Jurisprudência relevante citada no Voto: STJ, AgInt no AREsp n. 1.858.029/RJ, Rel. Min. Herman Benjamin, Segunda Turma, j. 27.09.2021, DJe 04.11.2021; TJTO, Apelação Cível n. 0012070-18.2024.8.27.2706, Rel. Desa. Etelvina Maria Sampaio Felipe, j. 10.09.2025; STJ, AgInt no REsp n. 2.222.460/SC, Rel. Min. Maria Thereza de Assis Moura, Segunda Turma, j. 29.04.2026, DJEN 05.05.2026; TJTO, Apelação Cível n. 0007527-40.2022.8.27.2706, Rel. Des.
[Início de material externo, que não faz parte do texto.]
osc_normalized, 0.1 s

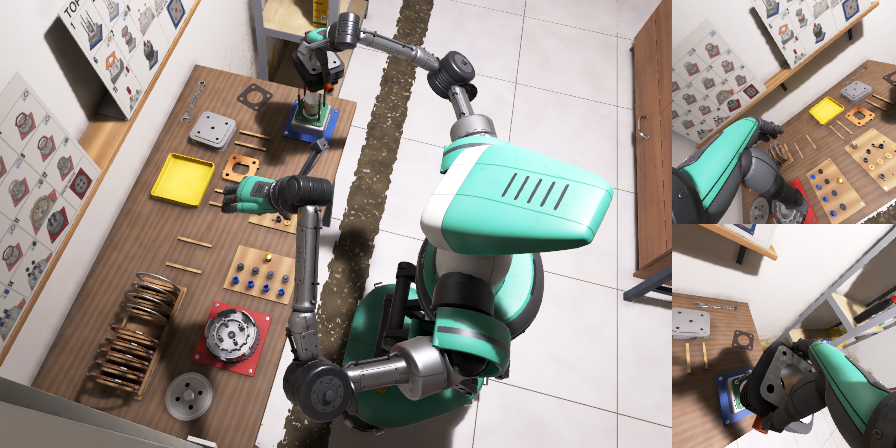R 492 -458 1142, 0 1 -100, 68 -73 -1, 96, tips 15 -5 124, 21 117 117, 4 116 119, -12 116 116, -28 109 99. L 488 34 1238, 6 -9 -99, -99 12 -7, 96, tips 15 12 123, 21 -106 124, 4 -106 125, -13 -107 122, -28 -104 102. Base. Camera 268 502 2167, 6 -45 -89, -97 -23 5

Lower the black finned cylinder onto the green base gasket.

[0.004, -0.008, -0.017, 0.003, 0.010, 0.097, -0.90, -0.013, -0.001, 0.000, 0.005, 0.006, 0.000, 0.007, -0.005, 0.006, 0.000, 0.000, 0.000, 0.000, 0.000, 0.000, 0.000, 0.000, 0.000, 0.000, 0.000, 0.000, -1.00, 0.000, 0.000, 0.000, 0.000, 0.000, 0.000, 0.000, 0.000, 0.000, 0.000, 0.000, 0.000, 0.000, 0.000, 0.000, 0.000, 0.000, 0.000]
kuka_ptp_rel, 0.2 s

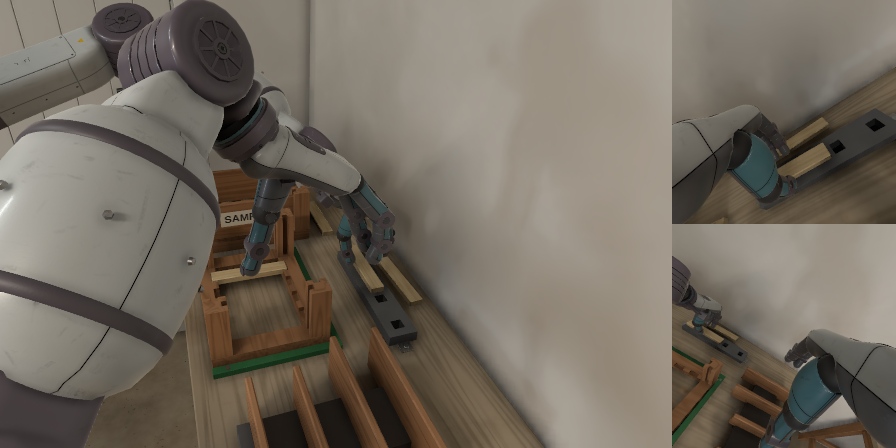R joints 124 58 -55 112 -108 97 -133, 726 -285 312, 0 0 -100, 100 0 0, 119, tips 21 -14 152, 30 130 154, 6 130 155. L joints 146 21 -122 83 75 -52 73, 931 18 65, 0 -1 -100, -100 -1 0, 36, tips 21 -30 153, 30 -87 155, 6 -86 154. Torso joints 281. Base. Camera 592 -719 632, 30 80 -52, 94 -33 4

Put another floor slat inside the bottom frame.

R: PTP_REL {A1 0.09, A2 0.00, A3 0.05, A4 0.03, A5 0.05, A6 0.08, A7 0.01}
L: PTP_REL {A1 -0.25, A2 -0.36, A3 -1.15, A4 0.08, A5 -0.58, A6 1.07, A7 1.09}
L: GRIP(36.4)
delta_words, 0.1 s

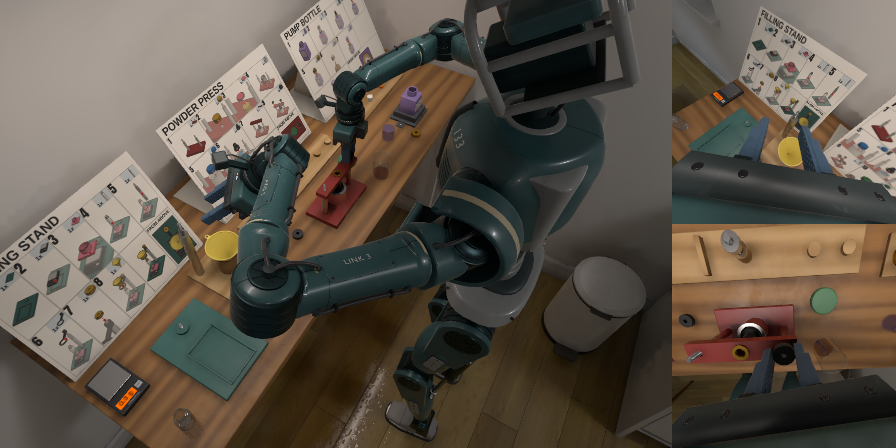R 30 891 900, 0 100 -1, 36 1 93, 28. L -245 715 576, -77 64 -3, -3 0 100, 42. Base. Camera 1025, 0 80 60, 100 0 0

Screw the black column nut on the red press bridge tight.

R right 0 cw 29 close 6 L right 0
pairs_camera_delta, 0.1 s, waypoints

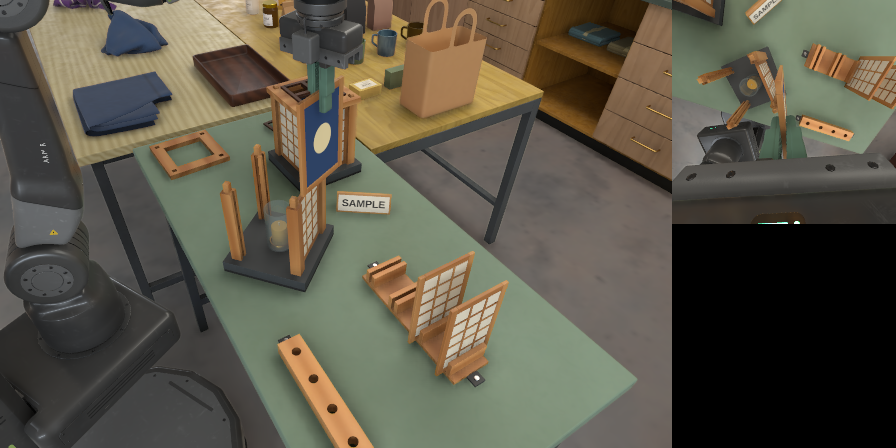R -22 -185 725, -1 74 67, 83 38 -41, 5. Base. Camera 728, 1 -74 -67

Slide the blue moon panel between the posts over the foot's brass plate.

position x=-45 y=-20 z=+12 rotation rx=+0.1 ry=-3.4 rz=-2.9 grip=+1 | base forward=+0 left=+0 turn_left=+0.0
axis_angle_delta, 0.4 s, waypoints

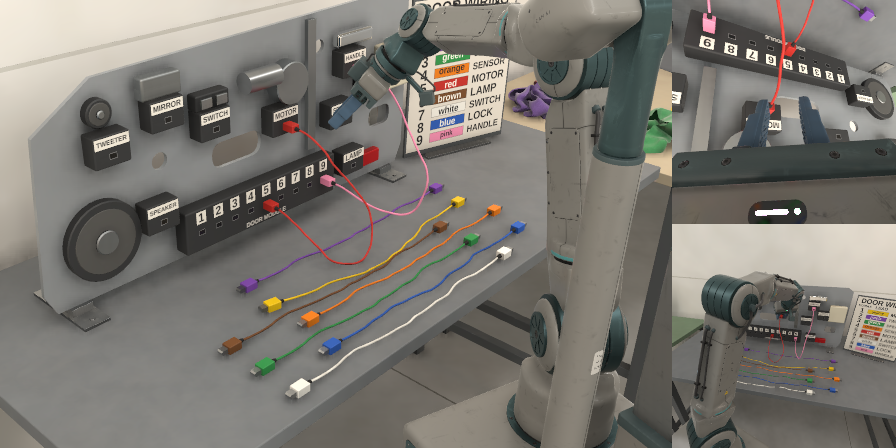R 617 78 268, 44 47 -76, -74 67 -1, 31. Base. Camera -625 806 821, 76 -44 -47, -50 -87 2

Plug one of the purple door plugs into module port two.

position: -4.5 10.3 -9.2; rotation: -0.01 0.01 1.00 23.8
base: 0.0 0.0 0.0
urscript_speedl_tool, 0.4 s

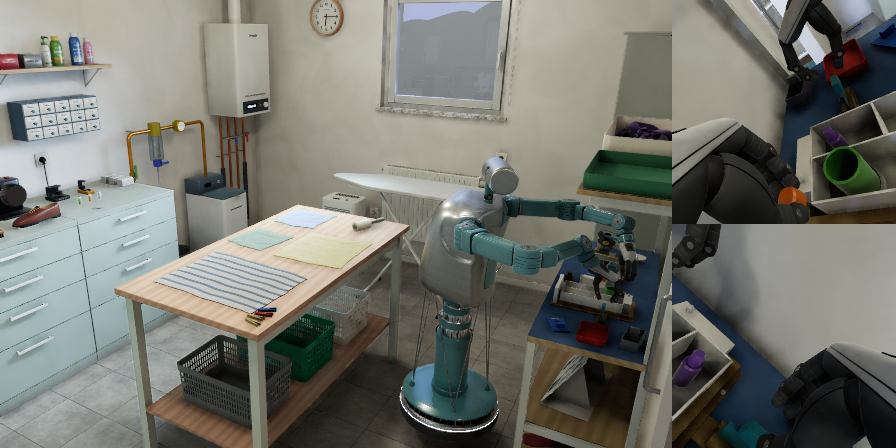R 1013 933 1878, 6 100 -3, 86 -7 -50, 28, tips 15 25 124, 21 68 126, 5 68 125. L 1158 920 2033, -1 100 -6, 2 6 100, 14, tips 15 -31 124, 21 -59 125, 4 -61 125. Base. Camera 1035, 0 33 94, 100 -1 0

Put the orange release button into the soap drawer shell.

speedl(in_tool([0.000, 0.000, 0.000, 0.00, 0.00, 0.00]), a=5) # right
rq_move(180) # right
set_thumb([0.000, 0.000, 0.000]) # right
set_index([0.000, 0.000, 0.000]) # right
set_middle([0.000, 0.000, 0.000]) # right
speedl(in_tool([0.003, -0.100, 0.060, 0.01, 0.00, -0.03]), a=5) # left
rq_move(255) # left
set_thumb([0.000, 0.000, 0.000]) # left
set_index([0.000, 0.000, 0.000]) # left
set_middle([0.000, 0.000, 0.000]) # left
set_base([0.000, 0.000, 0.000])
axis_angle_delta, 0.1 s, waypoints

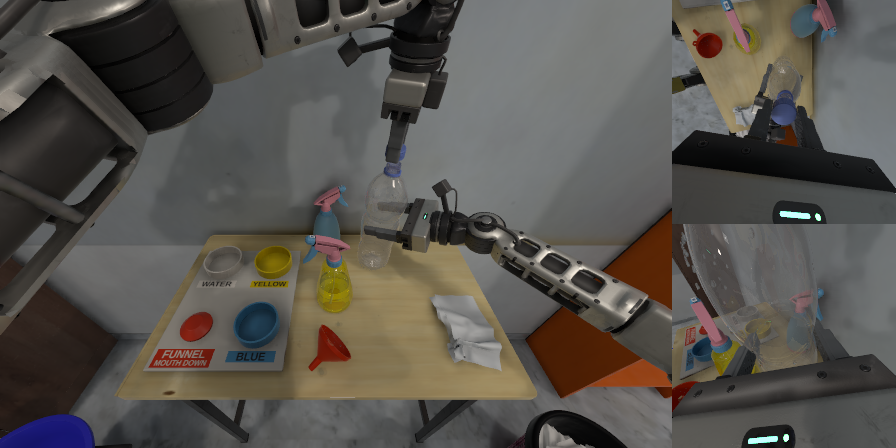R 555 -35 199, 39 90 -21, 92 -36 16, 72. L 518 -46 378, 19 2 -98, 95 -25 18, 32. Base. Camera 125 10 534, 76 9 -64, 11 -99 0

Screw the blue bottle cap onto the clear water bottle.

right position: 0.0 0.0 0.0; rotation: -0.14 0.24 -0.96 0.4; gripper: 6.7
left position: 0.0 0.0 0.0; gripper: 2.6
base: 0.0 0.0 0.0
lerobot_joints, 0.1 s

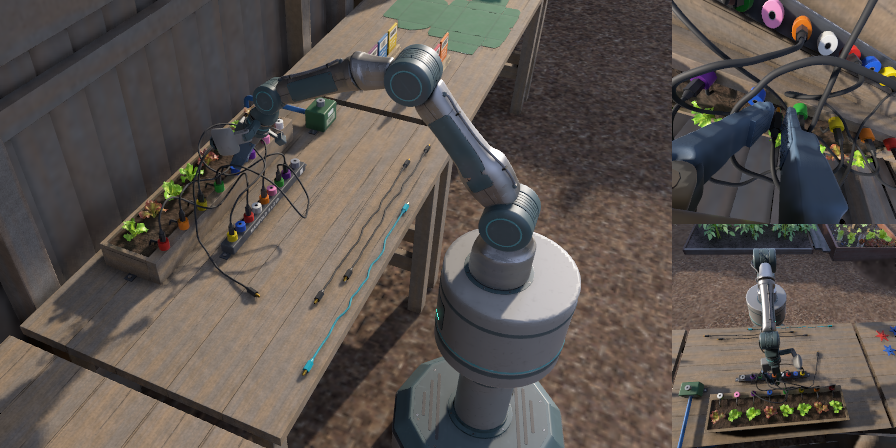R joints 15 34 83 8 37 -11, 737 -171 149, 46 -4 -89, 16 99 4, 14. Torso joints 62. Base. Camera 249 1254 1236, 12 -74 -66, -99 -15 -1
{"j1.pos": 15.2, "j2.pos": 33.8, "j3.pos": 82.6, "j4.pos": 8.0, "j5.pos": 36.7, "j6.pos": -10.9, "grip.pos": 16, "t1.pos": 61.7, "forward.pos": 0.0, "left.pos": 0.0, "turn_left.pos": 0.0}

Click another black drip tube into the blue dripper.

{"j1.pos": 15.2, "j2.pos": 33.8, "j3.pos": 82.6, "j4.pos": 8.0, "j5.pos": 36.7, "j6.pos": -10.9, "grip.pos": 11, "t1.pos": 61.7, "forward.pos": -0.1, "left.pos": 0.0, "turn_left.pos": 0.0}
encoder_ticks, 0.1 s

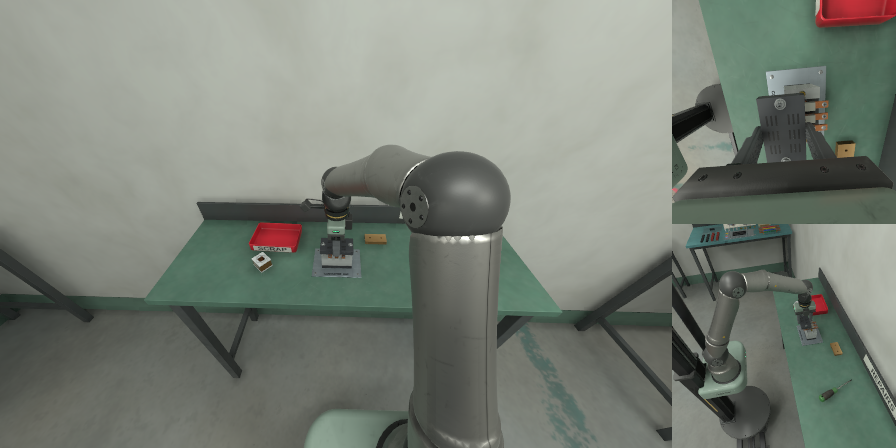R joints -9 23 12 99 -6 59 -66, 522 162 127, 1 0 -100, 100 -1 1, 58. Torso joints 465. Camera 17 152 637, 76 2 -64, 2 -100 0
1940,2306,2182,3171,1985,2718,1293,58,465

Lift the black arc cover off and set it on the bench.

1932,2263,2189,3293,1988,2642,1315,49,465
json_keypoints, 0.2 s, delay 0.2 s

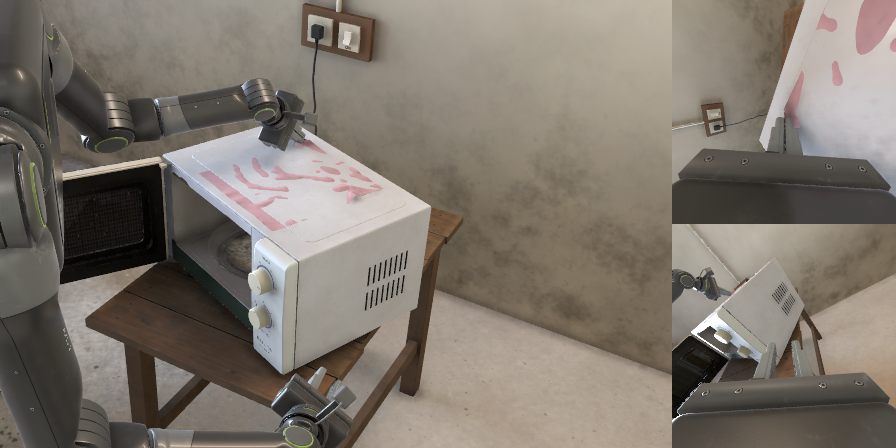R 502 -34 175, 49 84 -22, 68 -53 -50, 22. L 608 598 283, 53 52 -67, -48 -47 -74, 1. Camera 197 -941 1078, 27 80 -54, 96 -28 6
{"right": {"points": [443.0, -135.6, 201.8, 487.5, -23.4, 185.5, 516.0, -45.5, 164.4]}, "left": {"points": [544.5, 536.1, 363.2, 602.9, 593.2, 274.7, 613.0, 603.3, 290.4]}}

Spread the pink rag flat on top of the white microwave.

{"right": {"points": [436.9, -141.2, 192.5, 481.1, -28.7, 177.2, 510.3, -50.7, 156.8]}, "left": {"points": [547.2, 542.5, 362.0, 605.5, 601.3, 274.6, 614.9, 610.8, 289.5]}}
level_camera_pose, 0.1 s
João Rodrigues Filho, j. 09.10.2024.
ACÓRDÃO
A Câmara de Direito Público do Tribunal de Justiça do Estado do Tocantins decidiu, por unanimidade, NEGAR PROVIMENTO ao apelo cível interposto pelas embargantes/apelantes (evento 122), enquanto DOU-LHE PARCIAL PROVIMENTO ao apelo estatal (evento 123), tão somente para fixar os honorários advocatícios sucumbenciais devidos pelo ente público em favor dos patronos das embargantes por apreciação equitativa no patamar consolidado de R$ 4.000,00 (quatro mil reais), mantendo íntegros os demais termos da r. sentença vergastada, nos termos do voto do(a) Relator(a).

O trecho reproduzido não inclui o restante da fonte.